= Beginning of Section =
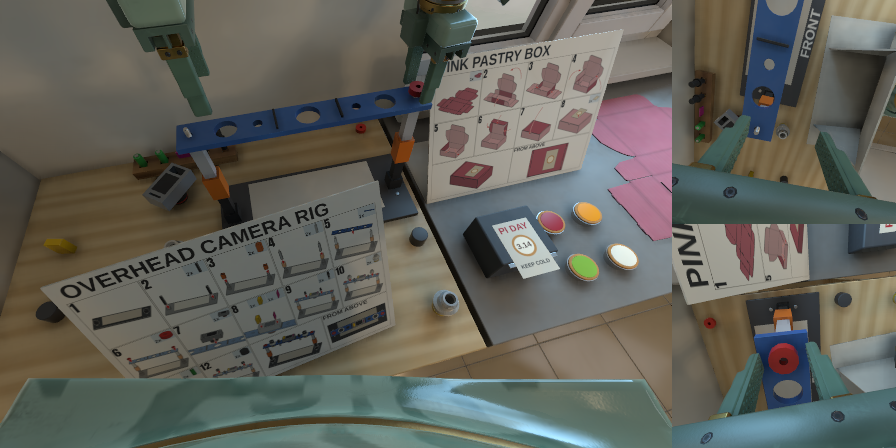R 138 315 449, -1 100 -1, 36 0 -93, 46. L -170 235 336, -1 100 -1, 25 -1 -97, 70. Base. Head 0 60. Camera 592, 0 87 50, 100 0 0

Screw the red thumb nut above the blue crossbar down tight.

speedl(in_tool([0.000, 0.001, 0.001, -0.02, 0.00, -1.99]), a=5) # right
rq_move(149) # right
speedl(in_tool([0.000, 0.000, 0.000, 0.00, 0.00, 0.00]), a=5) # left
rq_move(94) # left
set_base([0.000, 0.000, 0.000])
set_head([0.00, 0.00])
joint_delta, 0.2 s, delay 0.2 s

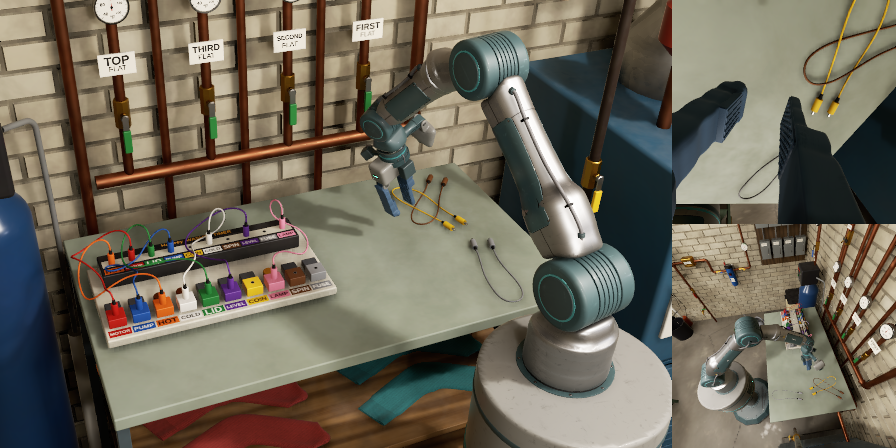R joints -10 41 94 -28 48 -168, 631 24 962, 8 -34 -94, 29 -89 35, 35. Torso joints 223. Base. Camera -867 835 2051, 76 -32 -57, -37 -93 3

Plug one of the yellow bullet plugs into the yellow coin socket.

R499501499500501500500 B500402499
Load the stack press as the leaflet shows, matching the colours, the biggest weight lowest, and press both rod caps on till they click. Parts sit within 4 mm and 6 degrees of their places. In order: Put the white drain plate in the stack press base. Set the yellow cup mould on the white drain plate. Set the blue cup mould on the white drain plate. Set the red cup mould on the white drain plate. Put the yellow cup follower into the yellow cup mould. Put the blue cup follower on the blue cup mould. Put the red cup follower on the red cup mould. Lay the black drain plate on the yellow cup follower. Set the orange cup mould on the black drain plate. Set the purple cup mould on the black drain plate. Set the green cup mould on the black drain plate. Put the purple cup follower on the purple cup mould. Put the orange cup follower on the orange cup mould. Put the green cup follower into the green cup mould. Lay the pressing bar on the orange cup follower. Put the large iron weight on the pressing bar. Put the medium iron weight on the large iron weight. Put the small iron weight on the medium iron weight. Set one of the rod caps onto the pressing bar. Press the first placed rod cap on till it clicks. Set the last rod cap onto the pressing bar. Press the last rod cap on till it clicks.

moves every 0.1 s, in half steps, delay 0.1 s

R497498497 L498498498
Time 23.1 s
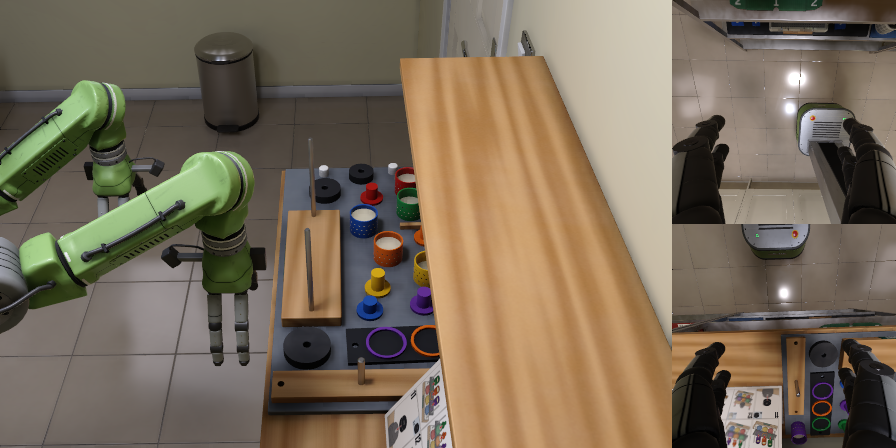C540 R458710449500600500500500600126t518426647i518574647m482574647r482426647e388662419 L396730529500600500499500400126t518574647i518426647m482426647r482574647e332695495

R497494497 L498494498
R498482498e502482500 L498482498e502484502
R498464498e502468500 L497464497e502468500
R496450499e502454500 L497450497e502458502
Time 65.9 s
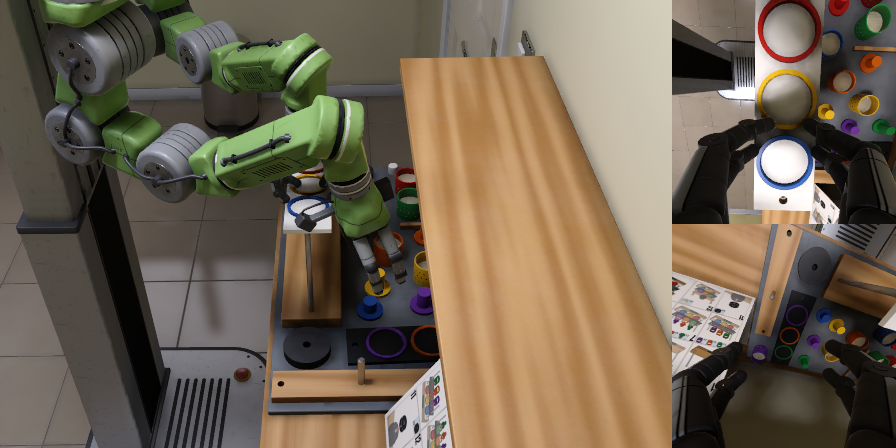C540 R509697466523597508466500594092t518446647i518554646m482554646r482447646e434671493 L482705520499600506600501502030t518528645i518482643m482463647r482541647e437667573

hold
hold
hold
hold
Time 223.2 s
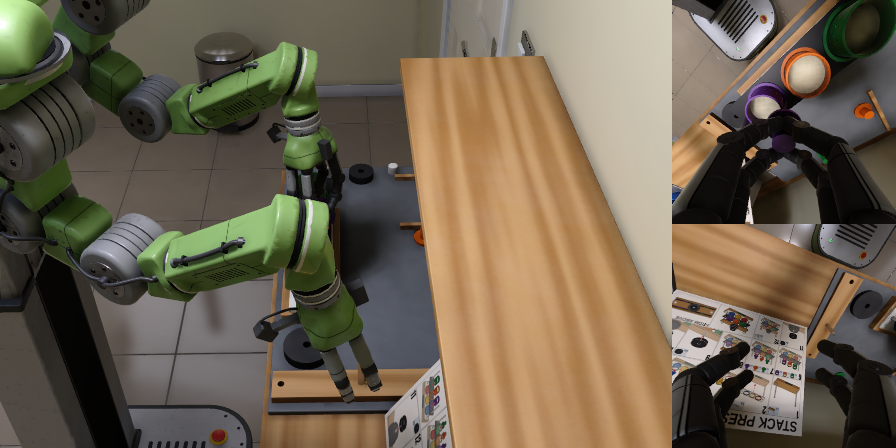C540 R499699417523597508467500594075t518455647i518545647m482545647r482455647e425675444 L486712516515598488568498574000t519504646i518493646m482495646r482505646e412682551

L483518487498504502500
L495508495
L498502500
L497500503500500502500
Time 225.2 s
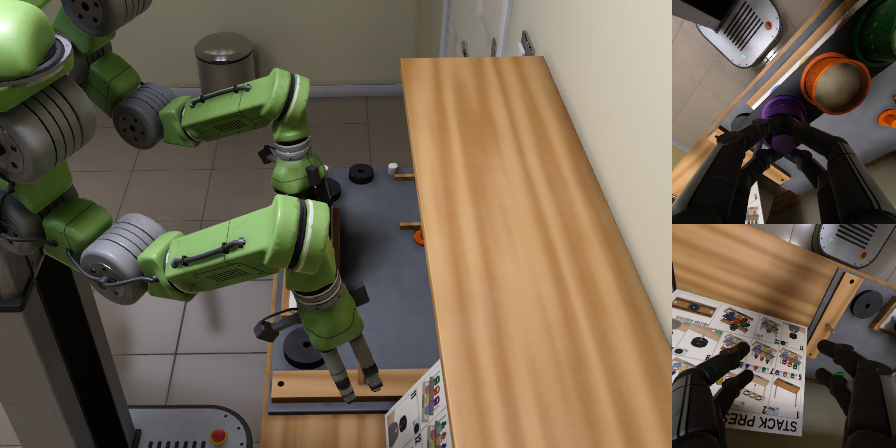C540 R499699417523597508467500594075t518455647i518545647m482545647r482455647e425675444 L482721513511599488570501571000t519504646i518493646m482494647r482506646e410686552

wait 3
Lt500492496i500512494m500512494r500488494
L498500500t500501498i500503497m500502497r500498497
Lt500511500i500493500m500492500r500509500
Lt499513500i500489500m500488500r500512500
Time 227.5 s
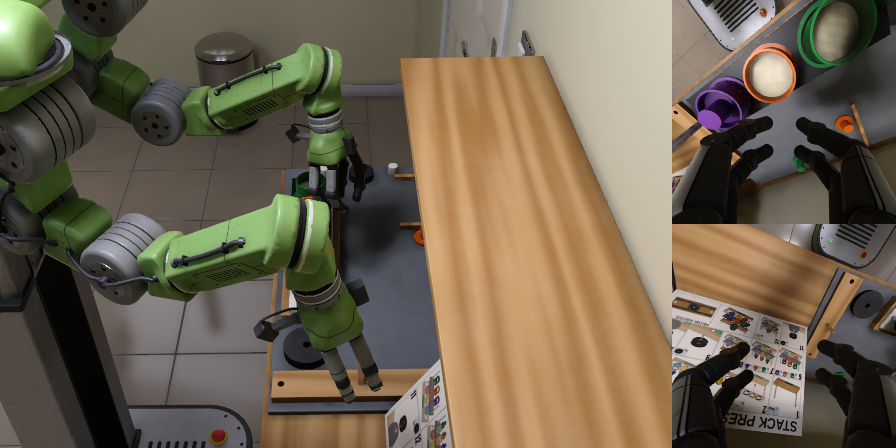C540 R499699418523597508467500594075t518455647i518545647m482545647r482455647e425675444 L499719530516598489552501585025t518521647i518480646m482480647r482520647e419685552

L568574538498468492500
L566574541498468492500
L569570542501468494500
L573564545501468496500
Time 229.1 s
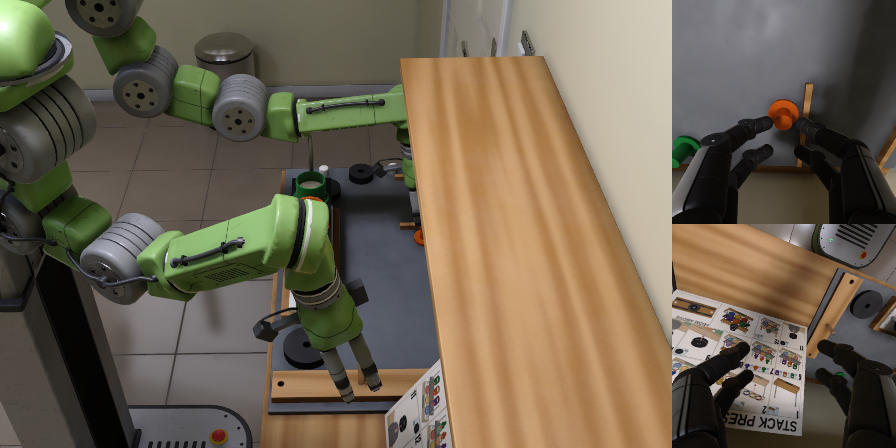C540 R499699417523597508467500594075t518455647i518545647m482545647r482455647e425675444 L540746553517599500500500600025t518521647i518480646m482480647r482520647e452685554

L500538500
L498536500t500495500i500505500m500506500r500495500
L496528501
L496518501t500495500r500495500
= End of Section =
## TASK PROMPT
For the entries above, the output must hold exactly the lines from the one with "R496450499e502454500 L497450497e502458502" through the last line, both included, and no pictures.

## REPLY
R496450499e502454500 L497450497e502458502
Time 65.9 s
C540 R509697466523597508466500594092t518446647i518554646m482554646r482447646e434671493 L482705520499600506600501502030t518528645i518482643m482463647r482541647e437667573

hold
hold
hold
hold
Time 223.2 s
C540 R499699417523597508467500594075t518455647i518545647m482545647r482455647e425675444 L486712516515598488568498574000t519504646i518493646m482495646r482505646e412682551

L483518487498504502500
L495508495
L498502500
L497500503500500502500
Time 225.2 s
C540 R499699417523597508467500594075t518455647i518545647m482545647r482455647e425675444 L482721513511599488570501571000t519504646i518493646m482494647r482506646e410686552

wait 3
Lt500492496i500512494m500512494r500488494
L498500500t500501498i500503497m500502497r500498497
Lt500511500i500493500m500492500r500509500
Lt499513500i500489500m500488500r500512500
Time 227.5 s
C540 R499699418523597508467500594075t518455647i518545647m482545647r482455647e425675444 L499719530516598489552501585025t518521647i518480646m482480647r482520647e419685552

L568574538498468492500
L566574541498468492500
L569570542501468494500
L573564545501468496500
Time 229.1 s
C540 R499699417523597508467500594075t518455647i518545647m482545647r482455647e425675444 L540746553517599500500500600025t518521647i518480646m482480647r482520647e452685554

L500538500
L498536500t500495500i500505500m500506500r500495500
L496528501
L496518501t500495500r500495500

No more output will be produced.